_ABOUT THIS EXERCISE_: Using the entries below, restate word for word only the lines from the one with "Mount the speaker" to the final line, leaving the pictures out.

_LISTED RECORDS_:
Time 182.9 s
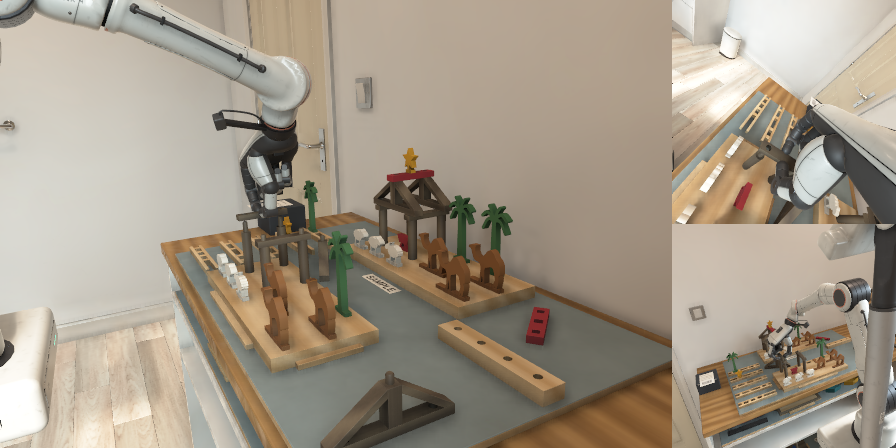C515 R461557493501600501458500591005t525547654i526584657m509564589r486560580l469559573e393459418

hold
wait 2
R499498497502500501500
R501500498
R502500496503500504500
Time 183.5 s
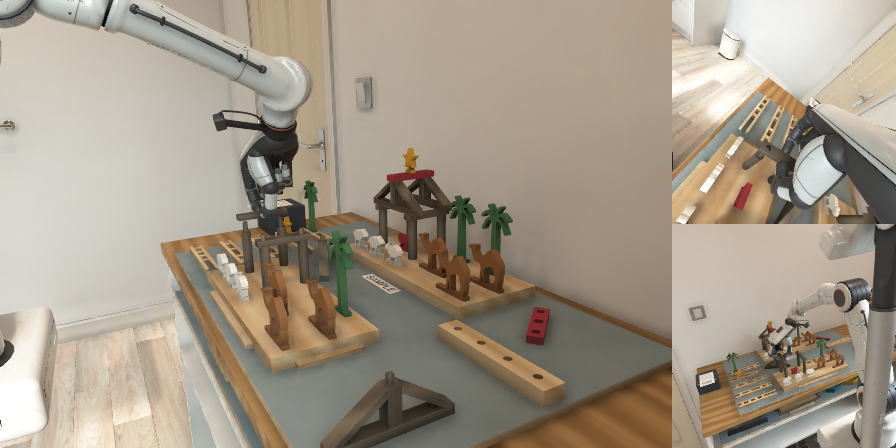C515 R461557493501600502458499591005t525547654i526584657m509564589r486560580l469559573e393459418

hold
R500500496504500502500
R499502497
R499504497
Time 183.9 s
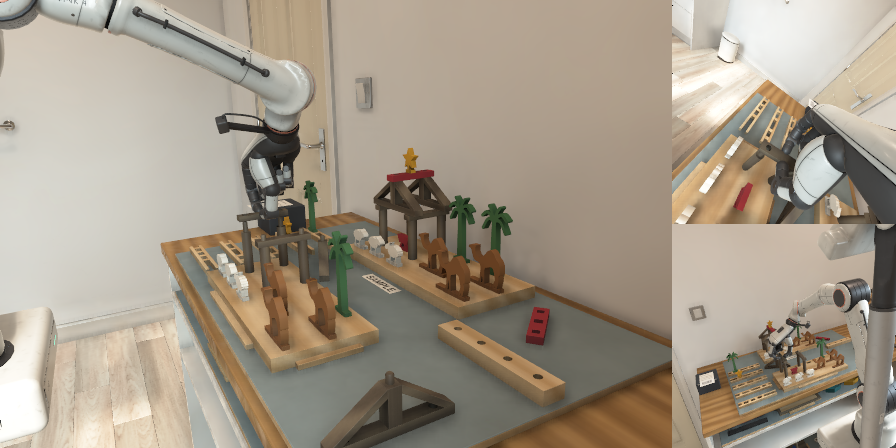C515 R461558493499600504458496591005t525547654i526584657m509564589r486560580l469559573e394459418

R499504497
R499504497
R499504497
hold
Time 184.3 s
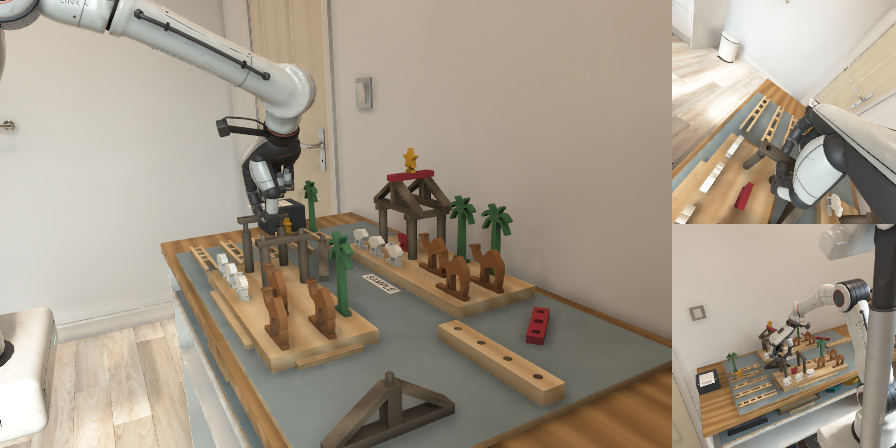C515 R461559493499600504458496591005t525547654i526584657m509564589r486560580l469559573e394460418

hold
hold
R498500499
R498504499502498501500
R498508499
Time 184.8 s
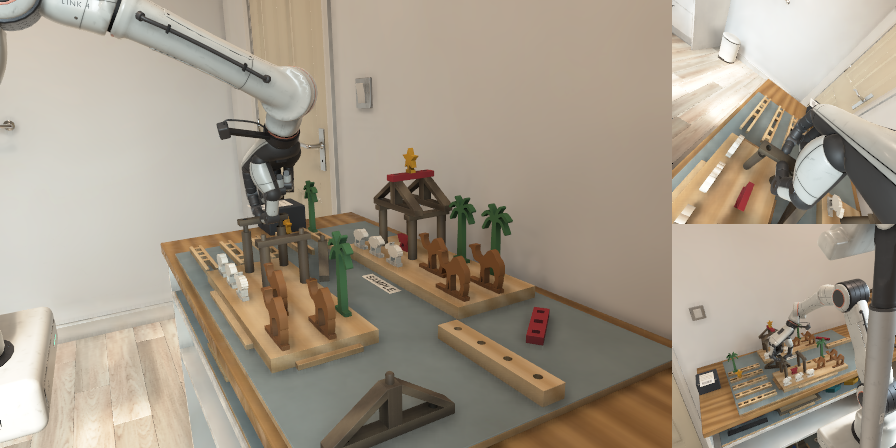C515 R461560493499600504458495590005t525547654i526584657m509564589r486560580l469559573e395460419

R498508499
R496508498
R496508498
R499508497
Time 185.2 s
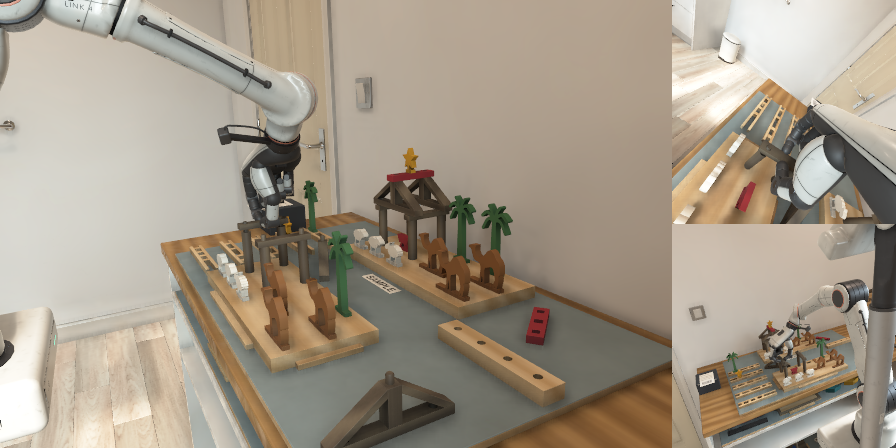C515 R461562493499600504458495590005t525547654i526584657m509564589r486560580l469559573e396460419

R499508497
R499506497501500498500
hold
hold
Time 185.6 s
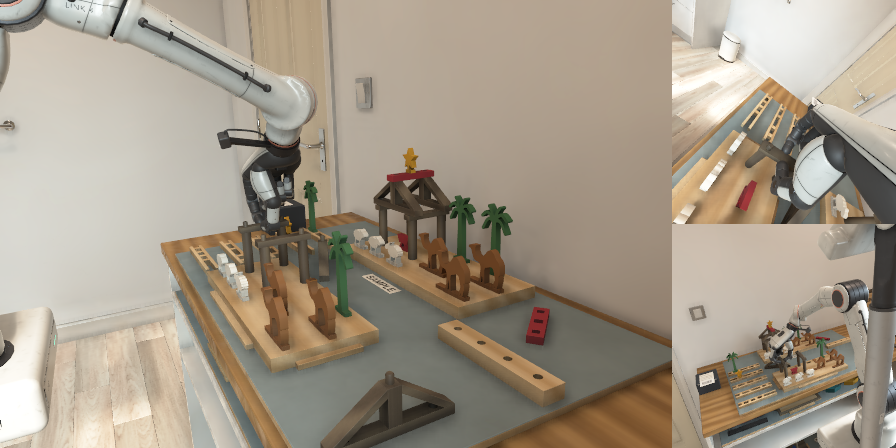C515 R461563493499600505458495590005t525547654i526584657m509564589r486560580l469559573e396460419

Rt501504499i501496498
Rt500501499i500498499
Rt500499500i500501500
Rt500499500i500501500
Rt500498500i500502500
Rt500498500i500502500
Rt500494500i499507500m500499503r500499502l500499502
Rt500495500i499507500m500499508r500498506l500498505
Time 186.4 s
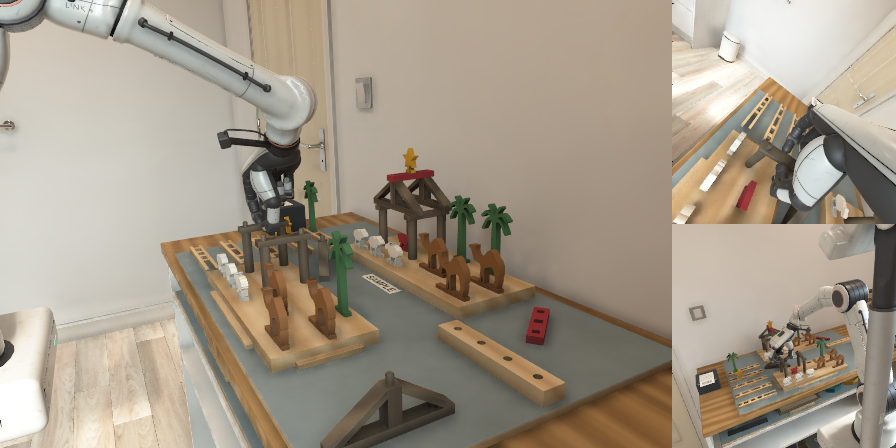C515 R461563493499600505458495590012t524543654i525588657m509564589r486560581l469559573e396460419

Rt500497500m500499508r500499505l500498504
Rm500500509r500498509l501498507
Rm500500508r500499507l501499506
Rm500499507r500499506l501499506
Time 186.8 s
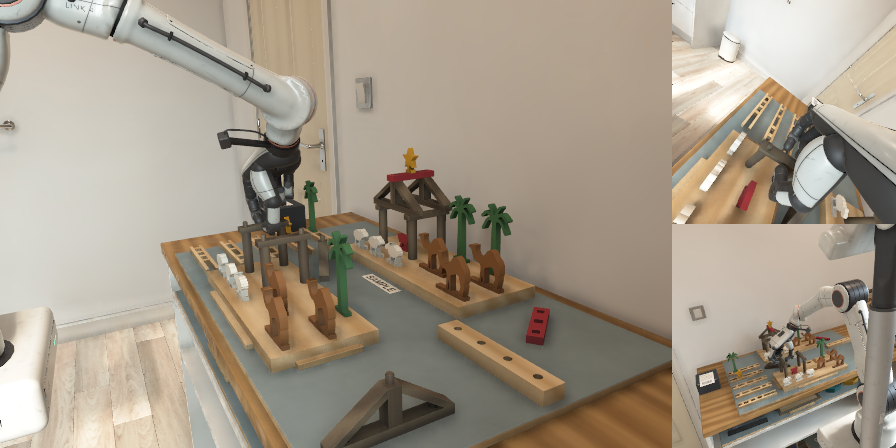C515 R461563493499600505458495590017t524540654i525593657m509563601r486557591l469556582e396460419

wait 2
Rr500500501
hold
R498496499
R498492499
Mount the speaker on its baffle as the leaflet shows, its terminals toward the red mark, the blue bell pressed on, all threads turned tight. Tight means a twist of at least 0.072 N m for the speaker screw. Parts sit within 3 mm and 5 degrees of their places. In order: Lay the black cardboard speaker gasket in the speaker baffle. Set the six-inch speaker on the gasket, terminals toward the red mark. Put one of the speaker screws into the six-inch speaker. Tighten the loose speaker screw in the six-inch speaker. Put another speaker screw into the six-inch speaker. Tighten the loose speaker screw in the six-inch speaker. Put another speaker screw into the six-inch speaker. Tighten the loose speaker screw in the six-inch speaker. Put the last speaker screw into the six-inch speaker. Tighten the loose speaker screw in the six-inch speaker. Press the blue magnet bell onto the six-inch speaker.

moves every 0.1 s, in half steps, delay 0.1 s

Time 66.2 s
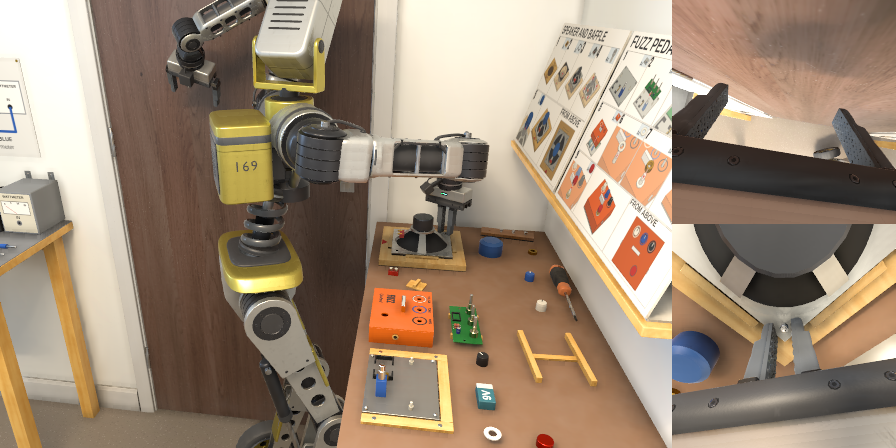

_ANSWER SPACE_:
Mount the speaker on its baffle as the leaflet shows, its terminals toward the red mark, the blue bell pressed on, all threads turned tight. Tight means a twist of at least 0.072 N m for the speaker screw. Parts sit within 3 mm and 5 degrees of their places. In order: Lay the black cardboard speaker gasket in the speaker baffle. Set the six-inch speaker on the gasket, terminals toward the red mark. Put one of the speaker screws into the six-inch speaker. Tighten the loose speaker screw in the six-inch speaker. Put another speaker screw into the six-inch speaker. Tighten the loose speaker screw in the six-inch speaker. Put another speaker screw into the six-inch speaker. Tighten the loose speaker screw in the six-inch speaker. Put the last speaker screw into the six-inch speaker. Tighten the loose speaker screw in the six-inch speaker. Press the blue magnet bell onto the six-inch speaker.

moves every 0.1 s, in half steps, delay 0.1 s

Time 66.2 s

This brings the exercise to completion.